一个议题引起全社会的关注,有一个建构的过程。“任何社会问题的存在,一般都要以一些已经发生或正在发生的客观事实为依据。但这些客观事实,如果作为社会问题而存在,必须要经历一个由不同的社会群体和社会力量参与其中,对问题事实不断进行社会建构的过程。通过这种建构作用,客观事实不断被‘问题化’,从而取得社会问题的合法地位。知识分子、政府官员和大众传媒,在某项社会问题的建构中,发挥着重要作用。社会资源、群体利益对比关系的变化,影响着社会问题建构的方向和解决程度。”诚信社会的建构有赖于社会诚信问题得到关注,得到应有的重视和有效的解决。从改革开放以来,社会诚信的发展呈现出时代特征,具有阶段性,诚信社会的建构过程也是由阶段性的行动组成。社会问题并不是一出现就引起了社会的广泛关注,而进入政府的视野,促使政府为解决它而制定相关政策和设立相应机构,则需要一个过程。而且,不是每一个问题或者议题的建构都能成功。
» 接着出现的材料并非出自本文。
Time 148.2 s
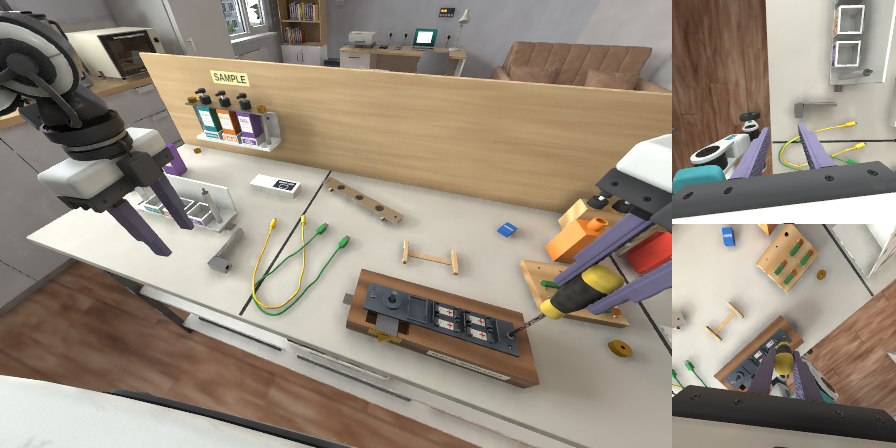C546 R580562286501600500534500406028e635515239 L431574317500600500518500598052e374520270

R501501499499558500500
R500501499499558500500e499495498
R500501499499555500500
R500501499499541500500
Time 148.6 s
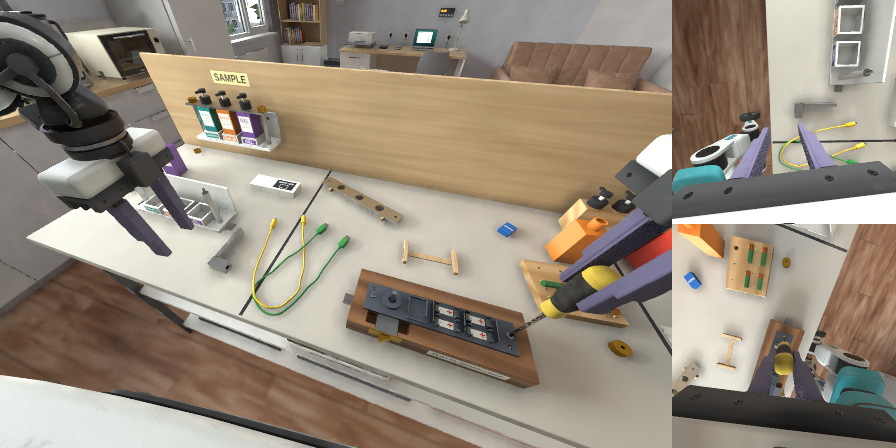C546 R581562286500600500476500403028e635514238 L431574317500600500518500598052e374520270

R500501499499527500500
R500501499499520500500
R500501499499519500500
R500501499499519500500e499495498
美国过程哲学家雷舍尔(Rescher,N.)指出过程哲学的两个基本前提:首先,在动态的世界中,不存在无过程的事物;其次,过程要比实存更基础。[1]《诚信社会建构中的传媒场域研究》借用社会建构主义特别是社会问题建构论的相关理论,采用预见式行动研究的方法论思想,将诚信社会的建构过程或者建构行动过程分为公共关注、议题聚合、舆论动员、对策行动。社会问题建构论,它所指涉的是这样一种思想,即人类不是简单地认识或发现这个世界;而是经由认识和发现过程本身不断赋予这个世界以意义,从而在某种程度上创造着或建构着这个世界。在这四个活动或者过程中建构的主体有政府、专家学者、传媒等。它们发挥着各自不同的作用,甚至在每一个活动中每一主体的作用和功能体现也有差异。过程本体与多元主体相互融合,共同发挥作用,促进了社会诚信的建构。
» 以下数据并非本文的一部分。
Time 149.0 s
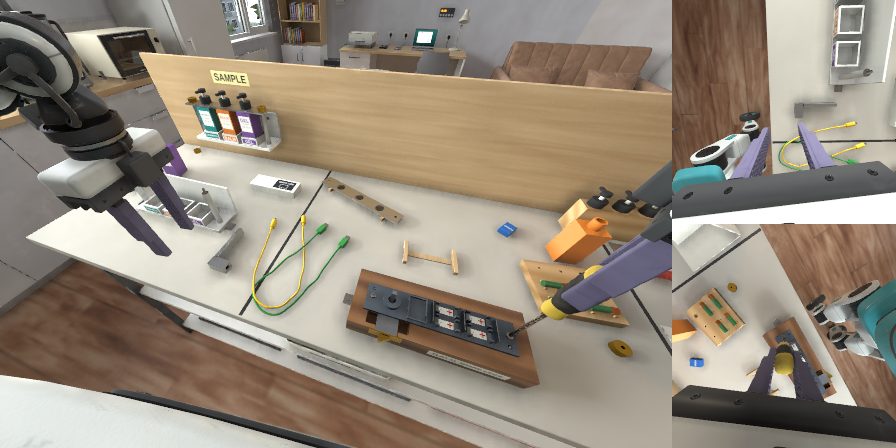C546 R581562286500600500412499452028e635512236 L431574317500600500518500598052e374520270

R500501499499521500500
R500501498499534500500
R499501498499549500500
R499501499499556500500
“预见式行动研究重视了长期被传统研究所漠视的时间维度,采用过程的方式来探究事物的本质。因此,在方法论意义上,预见式行动研究坚持了过程本体论。”[2]具体到传媒对社会诚信议题的建构中,预见式行动研究思想体现为,关注社会诚信建构的未来,同时又扎根于现实,沟通过去、现在与未来,实现了时间的动态联结。对复杂而不易解决的诚信问题来说,突破了以往的诚信自身研究和具体的治理研究。而从传媒的功能上来讲,方艳博士的著作《诚信社会建构中的传媒场域研究》从社会问题建构的动态过程中考察传媒场域在建构中的地位,研究这个过程中传媒场域、政策场域和学术场域三个不同场域的关系,从中研究大众传媒的社会功能,并且探究话语与功能的潜在关系,这是大众传媒功能理论的拓展。[3]25

而且需要注意的是,社会诚信的建构不可能一次完成,它定是一个螺旋式上升的、不断推进的一个循环往复的过程。极为肯定的是,在每一结构过程中,面临不同的建构议题和建构任务。社会诚信的建构和社会诚信的相关研究,在人类社会的进程中,不能缺席,也从来没有缺席,建构和建设社会诚信也将持续不断。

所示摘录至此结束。